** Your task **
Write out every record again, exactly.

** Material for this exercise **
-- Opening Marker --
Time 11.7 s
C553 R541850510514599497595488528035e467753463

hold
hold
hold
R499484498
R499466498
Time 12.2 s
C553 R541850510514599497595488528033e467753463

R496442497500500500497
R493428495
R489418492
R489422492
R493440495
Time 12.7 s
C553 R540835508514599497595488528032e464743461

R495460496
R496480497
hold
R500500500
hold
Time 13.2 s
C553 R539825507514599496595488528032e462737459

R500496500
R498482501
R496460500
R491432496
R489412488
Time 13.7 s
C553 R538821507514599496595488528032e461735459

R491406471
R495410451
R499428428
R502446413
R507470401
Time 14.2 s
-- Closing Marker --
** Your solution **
Time 11.7 s
C553 R541850510514599497595488528035e467753463

hold
hold
hold
R499484498
R499466498
Time 12.2 s
C553 R541850510514599497595488528033e467753463

R496442497500500500497
R493428495
R489418492
R489422492
R493440495
Time 12.7 s
C553 R540835508514599497595488528032e464743461

R495460496
R496480497
hold
R500500500
hold
Time 13.2 s
C553 R539825507514599496595488528032e462737459

R500496500
R498482501
R496460500
R491432496
R489412488
Time 13.7 s
C553 R538821507514599496595488528032e461735459

R491406471
R495410451
R499428428
R502446413
R507470401
Time 14.2 s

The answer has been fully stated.